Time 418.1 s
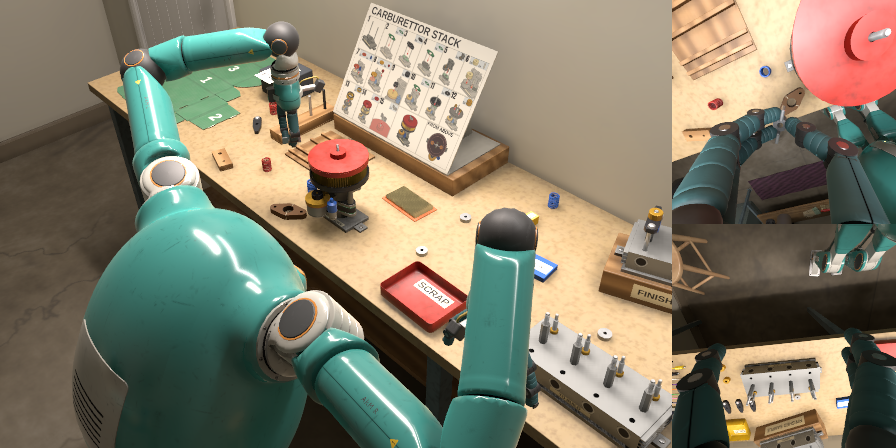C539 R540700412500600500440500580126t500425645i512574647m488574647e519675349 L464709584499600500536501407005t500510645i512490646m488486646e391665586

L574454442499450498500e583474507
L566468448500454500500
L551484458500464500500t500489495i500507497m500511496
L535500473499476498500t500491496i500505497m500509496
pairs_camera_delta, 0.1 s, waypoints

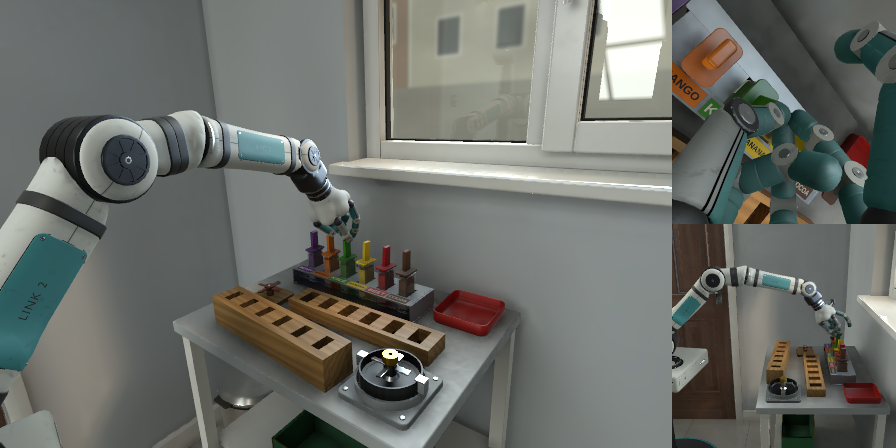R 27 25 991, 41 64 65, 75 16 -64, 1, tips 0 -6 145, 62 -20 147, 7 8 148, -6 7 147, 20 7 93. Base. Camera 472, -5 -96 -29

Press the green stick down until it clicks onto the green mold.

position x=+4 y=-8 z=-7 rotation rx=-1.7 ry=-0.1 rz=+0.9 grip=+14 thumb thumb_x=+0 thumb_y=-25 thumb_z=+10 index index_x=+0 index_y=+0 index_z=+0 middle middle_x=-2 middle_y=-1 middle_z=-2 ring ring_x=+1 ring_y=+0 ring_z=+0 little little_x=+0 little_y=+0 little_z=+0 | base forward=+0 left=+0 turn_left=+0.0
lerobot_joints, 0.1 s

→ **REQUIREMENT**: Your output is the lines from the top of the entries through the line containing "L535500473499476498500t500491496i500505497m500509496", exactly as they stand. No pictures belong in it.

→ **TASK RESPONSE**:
Time 418.1 s
C539 R540700412500600500440500580126t500425645i512574647m488574647e519675349 L464709584499600500536501407005t500510645i512490646m488486646e391665586

L574454442499450498500e583474507
L566468448500454500500
L551484458500464500500t500489495i500507497m500511496
L535500473499476498500t500491496i500505497m500509496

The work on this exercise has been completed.